Дома Таня провела меня сразу на кухню, и там, в ожидании чая с вареньем я брякнулся на первый попавшийся стул.
"Нет! Встань! Не на этот!" - вдруг вскричала она, гримасничая и потрясая руками.
"Что-то не так со стулом? - озадаченно выпалил я. - Ножка шатается? Может быть, я могу его починить? В школе, на уроках труда нас этому обучали."
"Да встань же, тебе говорят! Это папин стул! Понимаешь, папин!"
"Папин... Понимаю. - пробормотал я, кивая (хотя я ничего не понимал). - Папа сидит строго на стуле, который может упасть? Как благородно с его стороны! А остальные стулья, значит, не шатаются?"
"Да всё нормально с этим стулом! Как и с остальными! И ничего там нигде не шатается! Какой же ты!.. - завопила она, явно раздосадованная моей бестолковостью. - Просто это папин стул! На нём может сидеть только папа!"
"Ага! - догадался я. - Только папа... Всё понял - у вас в семье царит домострой?"
"Наконец-то дошло!"
"Но, - попытался я опереться на здравый смысл, - сейчас папы дома нету, и он нас не видит - правильно? И тогда - не всё ли равно, куда я сяду?"
"Шутишь, что ли?! На папин стул садиться нельзя! Всё - вопрос закрыт! Тебе же русским языком сказали: стул только для папы!"

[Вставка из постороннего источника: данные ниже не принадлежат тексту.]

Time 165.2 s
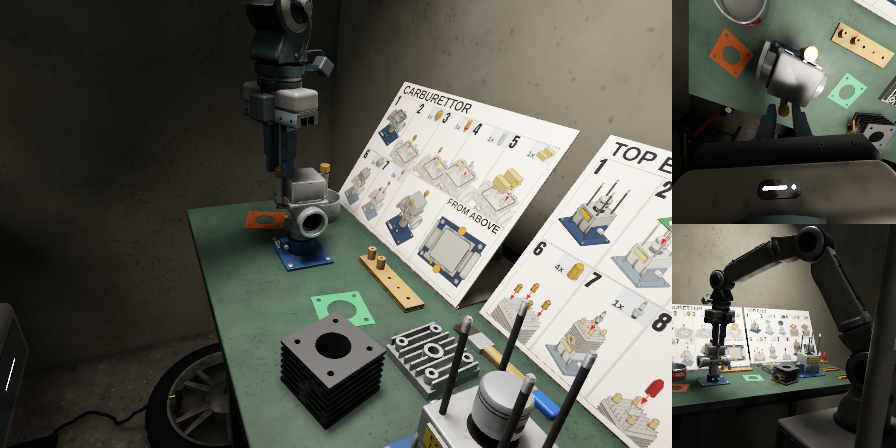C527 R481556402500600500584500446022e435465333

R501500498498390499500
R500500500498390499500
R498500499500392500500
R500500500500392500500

"Аккуратистка, однако... Ладно. Главное, не зацикливаться. В конце концов, она всего лишь женщина, а женщине (тем паче - с внешностью идеала) простительны любые странности! - решил я про себя, и продолжил уже вслух. - Да! - если требуется моя помощь, то ты можешь всецело..." - но не успел докончить фразы.
"Располагать тобой? Нет уж, дудки! - знаю я, что случается, когда вы в помощники набиваетесь: вроде как салатику порезать! - посмеивалась она заговорщицки подмигивая и, одновременно, отстраняя меня дрожащей рукой, - Давай-ка я уж лучше тут одна похозяйничаю, а ты пока в комнате обожди, на цветочки полюбуйся. Ага? Вот и славненько!"
Эти намёки на давние плотские игры пронзали болью. Ах, как хотелось бы (так всегда хочется мужчинам, но никогда не случается), чтобы женщина твоя была бы и опытной, и невинной одновременно.